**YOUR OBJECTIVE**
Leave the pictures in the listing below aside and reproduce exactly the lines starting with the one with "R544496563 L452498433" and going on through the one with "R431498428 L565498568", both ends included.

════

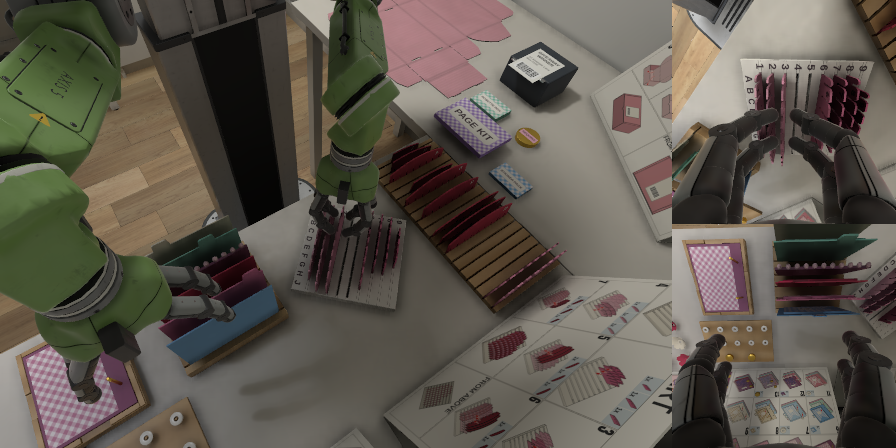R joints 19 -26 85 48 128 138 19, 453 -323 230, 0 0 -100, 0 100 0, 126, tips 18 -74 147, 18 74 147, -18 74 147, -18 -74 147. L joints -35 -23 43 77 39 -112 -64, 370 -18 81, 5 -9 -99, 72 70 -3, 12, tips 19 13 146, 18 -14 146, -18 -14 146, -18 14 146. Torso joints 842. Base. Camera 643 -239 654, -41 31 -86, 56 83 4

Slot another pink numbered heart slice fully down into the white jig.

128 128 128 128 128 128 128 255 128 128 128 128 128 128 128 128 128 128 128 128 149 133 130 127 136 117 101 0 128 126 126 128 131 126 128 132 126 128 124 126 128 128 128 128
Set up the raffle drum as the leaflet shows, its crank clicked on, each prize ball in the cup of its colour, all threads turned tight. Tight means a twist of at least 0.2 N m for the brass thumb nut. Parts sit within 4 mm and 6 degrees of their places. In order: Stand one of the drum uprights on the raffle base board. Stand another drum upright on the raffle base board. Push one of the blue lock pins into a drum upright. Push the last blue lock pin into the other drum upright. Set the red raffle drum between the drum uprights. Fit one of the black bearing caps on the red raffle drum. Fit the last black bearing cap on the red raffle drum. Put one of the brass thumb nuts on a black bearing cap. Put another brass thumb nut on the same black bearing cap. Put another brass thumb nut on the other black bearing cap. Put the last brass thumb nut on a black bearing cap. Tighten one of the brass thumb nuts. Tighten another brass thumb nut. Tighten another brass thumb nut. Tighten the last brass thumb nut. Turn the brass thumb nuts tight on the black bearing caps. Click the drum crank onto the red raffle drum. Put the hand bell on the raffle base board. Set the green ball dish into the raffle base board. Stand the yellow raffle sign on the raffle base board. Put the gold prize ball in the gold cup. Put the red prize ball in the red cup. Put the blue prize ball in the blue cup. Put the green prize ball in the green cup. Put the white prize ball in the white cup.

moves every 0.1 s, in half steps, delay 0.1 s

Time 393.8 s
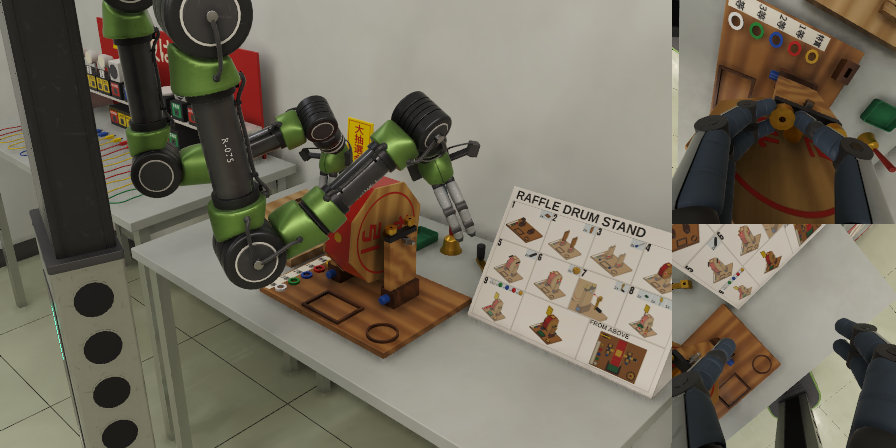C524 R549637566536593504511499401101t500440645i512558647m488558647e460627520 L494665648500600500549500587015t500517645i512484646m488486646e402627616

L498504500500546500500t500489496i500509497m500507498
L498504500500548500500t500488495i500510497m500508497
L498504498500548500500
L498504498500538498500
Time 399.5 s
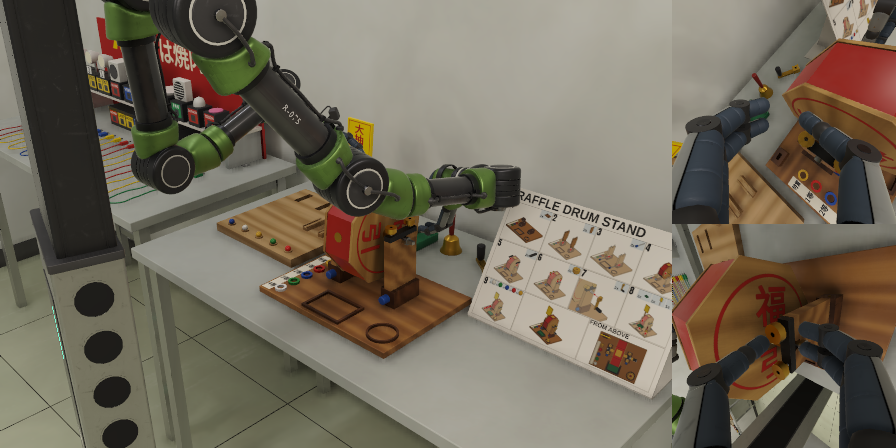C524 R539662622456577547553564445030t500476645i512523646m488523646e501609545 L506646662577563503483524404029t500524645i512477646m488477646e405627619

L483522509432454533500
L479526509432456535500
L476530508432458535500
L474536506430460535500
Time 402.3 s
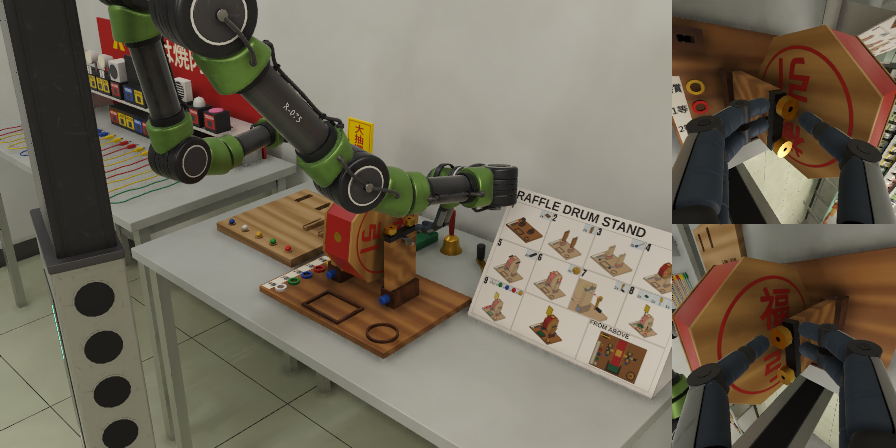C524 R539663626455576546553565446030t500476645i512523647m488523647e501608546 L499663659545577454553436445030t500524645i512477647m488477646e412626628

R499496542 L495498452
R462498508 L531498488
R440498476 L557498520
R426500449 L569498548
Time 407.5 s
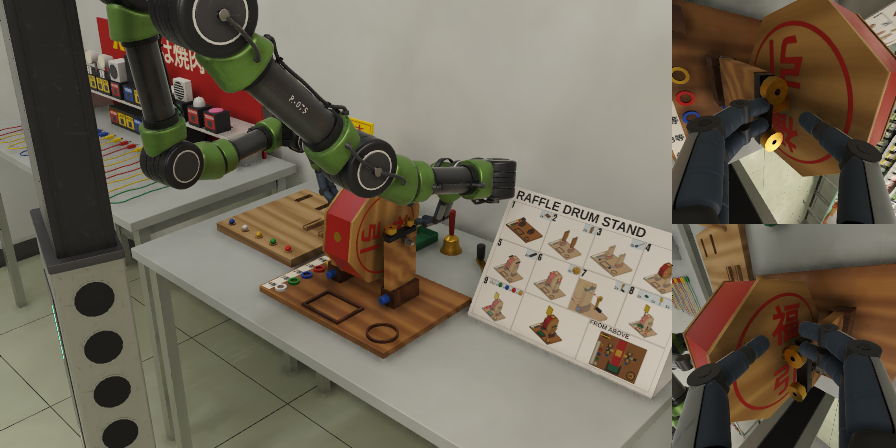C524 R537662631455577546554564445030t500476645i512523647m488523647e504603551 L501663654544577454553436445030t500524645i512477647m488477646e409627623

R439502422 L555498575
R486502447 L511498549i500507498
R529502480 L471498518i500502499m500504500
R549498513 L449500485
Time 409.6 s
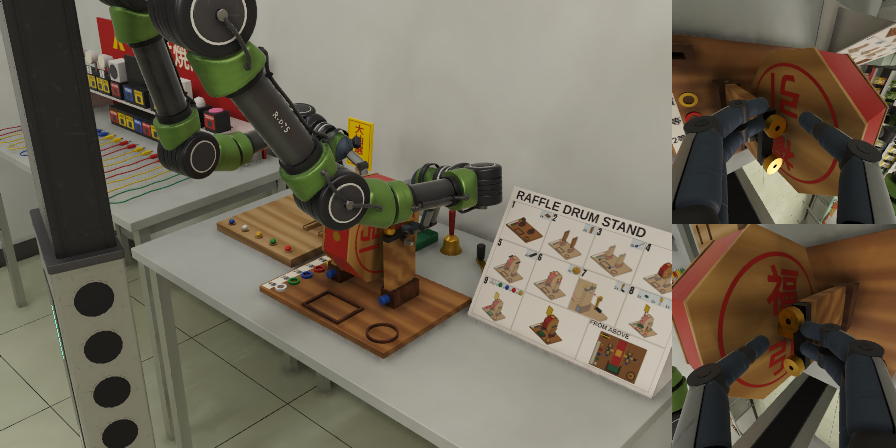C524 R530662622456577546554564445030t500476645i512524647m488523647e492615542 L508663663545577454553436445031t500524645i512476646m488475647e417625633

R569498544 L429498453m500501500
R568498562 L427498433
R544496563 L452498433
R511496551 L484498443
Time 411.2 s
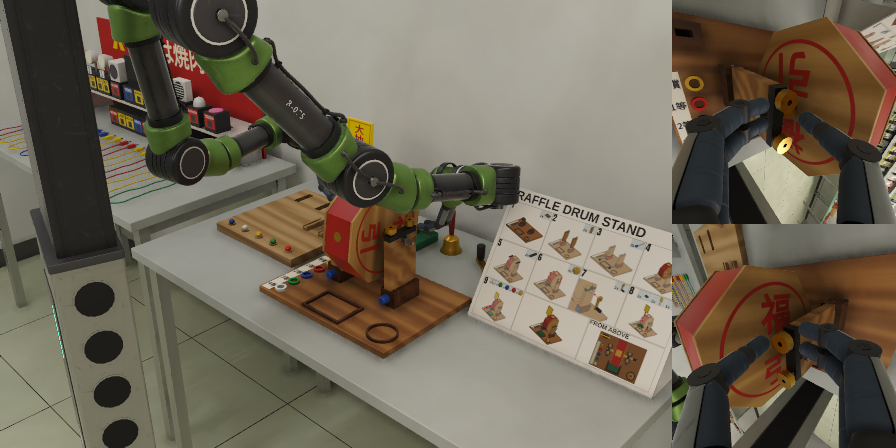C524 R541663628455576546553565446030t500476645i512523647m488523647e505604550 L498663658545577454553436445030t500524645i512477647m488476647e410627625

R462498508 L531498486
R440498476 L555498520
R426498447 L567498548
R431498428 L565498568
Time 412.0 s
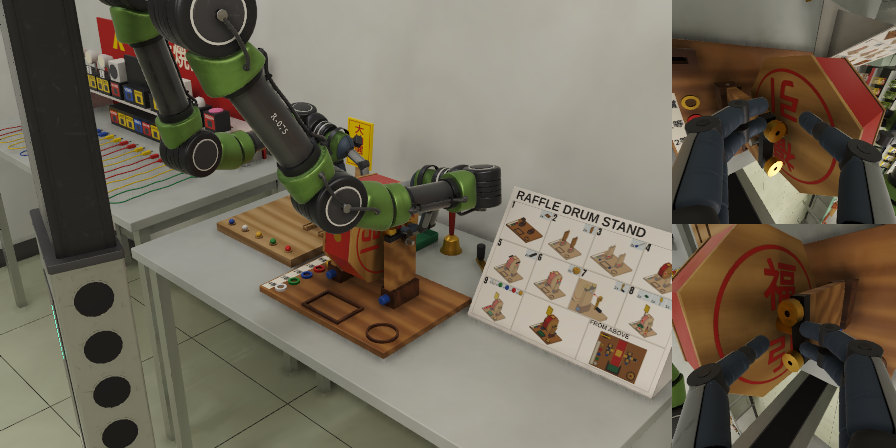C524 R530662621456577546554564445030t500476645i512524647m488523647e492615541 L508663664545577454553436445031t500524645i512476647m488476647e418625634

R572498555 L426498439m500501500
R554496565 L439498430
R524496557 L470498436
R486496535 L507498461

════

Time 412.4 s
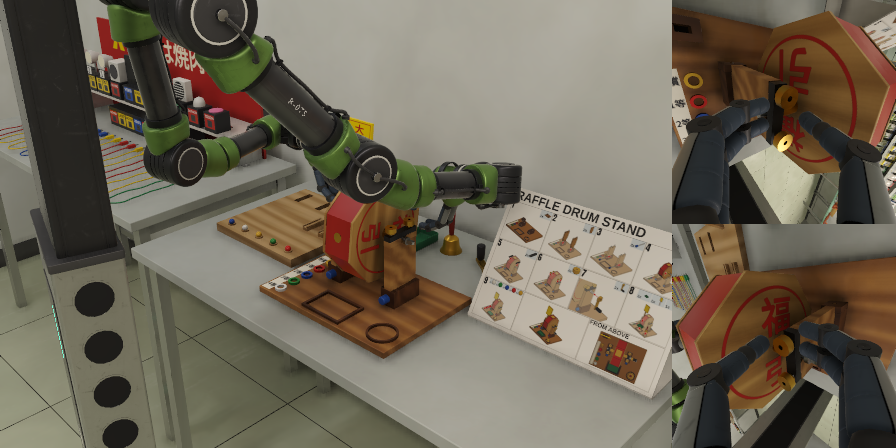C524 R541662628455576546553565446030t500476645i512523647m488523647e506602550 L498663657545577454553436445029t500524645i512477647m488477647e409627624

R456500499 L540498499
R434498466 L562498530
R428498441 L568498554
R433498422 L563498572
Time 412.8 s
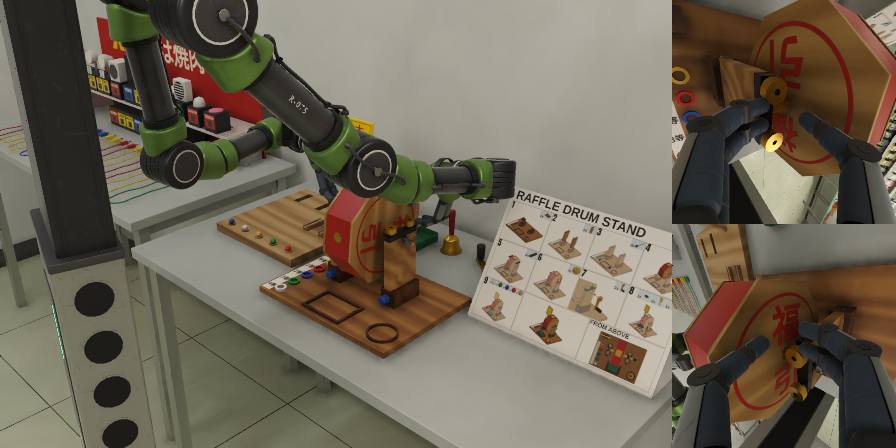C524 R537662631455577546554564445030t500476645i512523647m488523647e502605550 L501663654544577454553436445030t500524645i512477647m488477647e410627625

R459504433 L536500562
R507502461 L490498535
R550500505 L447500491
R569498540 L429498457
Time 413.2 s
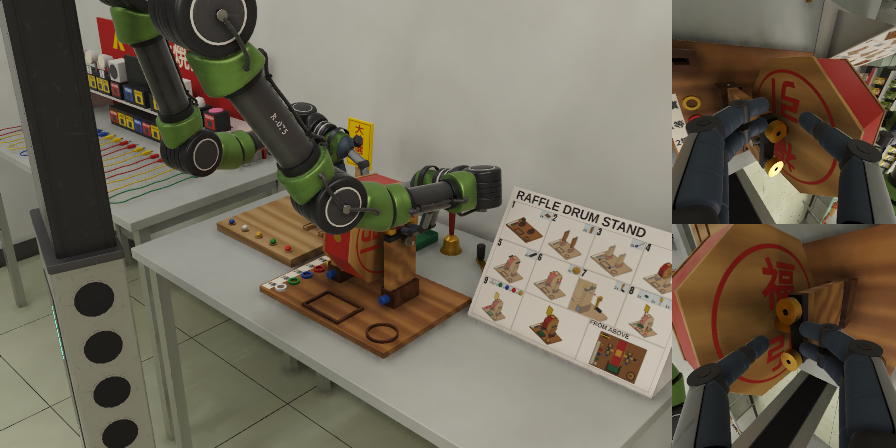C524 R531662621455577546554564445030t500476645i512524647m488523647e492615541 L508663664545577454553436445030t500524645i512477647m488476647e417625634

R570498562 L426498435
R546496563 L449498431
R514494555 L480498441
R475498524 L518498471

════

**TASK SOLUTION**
R544496563 L452498433
R511496551 L484498443
Time 411.2 s
C524 R541663628455576546553565446030t500476645i512523647m488523647e505604550 L498663658545577454553436445030t500524645i512477647m488476647e410627625

R462498508 L531498486
R440498476 L555498520
R426498447 L567498548
R431498428 L565498568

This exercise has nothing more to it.